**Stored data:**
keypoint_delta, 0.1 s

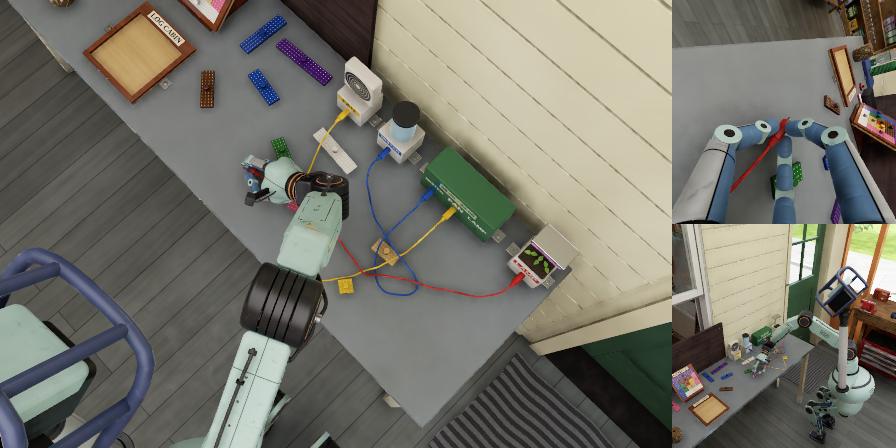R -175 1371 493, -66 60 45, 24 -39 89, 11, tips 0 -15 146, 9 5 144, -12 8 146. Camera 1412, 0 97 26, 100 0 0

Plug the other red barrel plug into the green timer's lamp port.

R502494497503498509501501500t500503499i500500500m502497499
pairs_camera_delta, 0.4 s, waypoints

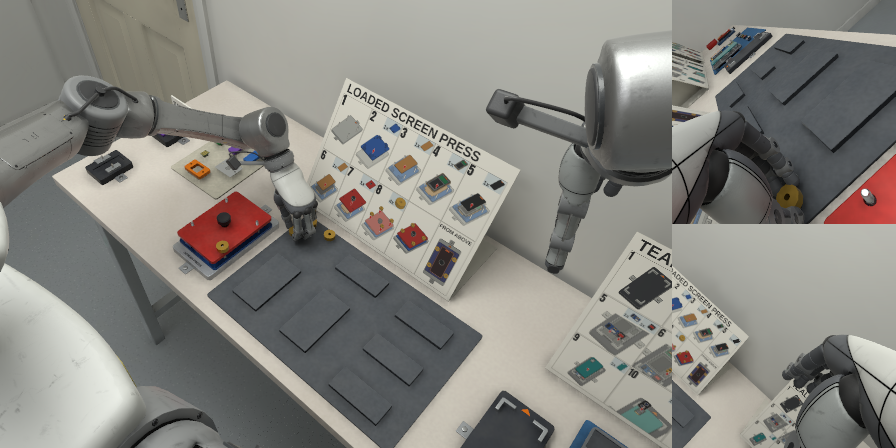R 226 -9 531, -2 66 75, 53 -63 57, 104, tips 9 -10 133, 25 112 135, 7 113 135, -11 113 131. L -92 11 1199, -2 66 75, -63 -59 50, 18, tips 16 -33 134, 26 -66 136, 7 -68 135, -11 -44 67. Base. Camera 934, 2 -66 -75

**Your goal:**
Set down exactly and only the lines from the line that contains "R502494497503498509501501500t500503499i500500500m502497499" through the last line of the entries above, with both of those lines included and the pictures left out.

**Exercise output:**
R502494497503498509501501500t500503499i500500500m502497499
pairs_camera_delta, 0.4 s, waypoints

R 226 -9 531, -2 66 75, 53 -63 57, 104, tips 9 -10 133, 25 112 135, 7 113 135, -11 113 131. L -92 11 1199, -2 66 75, -63 -59 50, 18, tips 16 -33 134, 26 -66 136, 7 -68 135, -11 -44 67. Base. Camera 934, 2 -66 -75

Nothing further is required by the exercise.